Éste es un milagro de Jesús, pero se realiza a través de la iglesia (comunidad) y de la familia de la niña moribunda. En ese sentido, su gran protagonista es el padre que debe cambiar. Es un milagro de “educación” que se centra en el cambio radical del padre, que ha de aprender a creer en Dios creyendo en su hijo, dialogando con ella y ofreciéndola un espacio de maduración como mujer, como persona.

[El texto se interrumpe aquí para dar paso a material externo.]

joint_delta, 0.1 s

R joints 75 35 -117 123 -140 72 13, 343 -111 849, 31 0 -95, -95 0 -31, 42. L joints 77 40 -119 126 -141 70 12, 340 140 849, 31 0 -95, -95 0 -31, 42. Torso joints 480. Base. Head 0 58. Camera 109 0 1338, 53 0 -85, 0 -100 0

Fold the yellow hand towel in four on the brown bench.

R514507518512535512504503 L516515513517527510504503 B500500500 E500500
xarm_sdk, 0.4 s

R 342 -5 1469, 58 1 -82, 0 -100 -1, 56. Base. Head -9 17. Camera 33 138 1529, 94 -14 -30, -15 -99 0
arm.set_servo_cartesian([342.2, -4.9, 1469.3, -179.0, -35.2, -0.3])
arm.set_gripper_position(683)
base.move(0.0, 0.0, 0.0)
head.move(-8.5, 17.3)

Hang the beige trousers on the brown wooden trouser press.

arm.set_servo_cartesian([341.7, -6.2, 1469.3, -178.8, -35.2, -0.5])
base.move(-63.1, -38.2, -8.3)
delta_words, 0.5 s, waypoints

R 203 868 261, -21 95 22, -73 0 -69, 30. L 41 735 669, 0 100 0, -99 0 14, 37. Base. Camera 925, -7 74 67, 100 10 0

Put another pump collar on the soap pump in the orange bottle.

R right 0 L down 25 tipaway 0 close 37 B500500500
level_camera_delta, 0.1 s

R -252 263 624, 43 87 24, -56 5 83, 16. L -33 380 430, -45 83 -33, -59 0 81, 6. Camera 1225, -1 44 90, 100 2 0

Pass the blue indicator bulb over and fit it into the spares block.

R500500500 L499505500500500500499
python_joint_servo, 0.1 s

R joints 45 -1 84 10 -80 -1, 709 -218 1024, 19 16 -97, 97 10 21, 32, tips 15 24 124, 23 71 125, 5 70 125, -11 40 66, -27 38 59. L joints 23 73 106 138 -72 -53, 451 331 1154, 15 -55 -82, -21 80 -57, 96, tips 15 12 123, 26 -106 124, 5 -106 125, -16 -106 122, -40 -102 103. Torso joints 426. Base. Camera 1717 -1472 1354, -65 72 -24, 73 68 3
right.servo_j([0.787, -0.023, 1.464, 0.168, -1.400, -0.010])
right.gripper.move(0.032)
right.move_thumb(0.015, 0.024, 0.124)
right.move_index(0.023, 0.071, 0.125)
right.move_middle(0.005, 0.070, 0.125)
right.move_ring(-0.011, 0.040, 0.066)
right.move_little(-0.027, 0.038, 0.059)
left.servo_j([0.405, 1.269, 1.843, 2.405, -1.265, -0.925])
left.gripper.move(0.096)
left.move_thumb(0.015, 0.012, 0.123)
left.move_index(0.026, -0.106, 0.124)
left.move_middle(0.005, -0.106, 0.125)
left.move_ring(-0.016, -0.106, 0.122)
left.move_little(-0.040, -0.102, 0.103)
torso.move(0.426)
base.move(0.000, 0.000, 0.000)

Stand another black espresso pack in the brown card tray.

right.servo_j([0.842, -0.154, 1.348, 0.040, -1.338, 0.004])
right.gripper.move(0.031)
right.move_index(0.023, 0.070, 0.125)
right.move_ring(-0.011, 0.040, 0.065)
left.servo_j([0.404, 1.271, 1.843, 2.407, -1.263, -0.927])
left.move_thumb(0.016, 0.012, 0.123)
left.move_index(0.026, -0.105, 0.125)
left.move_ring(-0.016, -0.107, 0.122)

Por eso, el evangelio introduce a los representantes de la comunidad mesiánica en el hogar y familia de esta niña, para que ellos ofrezcan el testimonio concreto de la vida de Dios que se expresa en la maduración personal dentro de un contexto familiar y social de acogida.
Evidentemente (en un plano humano), Jesús no puede curar a esta niña si el padre no cambia y si no viene a su lado la madre, para abrir ante su hija un espacio de nueva humanidad (cf. 5, 40). Jesús no puede curarla si no se comprometen otros miembros de la comunidad para ofrecerle un espacio de maduración humana en el camino del Reino. No tenemos aquí ningún dato confesional (ni judío, ni cristiano), ningún dogma o principio exterior.
El texto nos sitúa en un espacio radicalmente humano, de fe personal… que se hace fe social: Que los padres abran un espacio de confianza y vida para la hija (para los hijos), que lo haga la comunidad, los tres “compañeros de Jesús”. Este padre “archisinagogo” ha de creer en Dios creyendo en su hija, abriendo un camino de vida ate ella. Sólo en ese contexto se podrá hablar de Jesús, evocando (invocando) su presencia.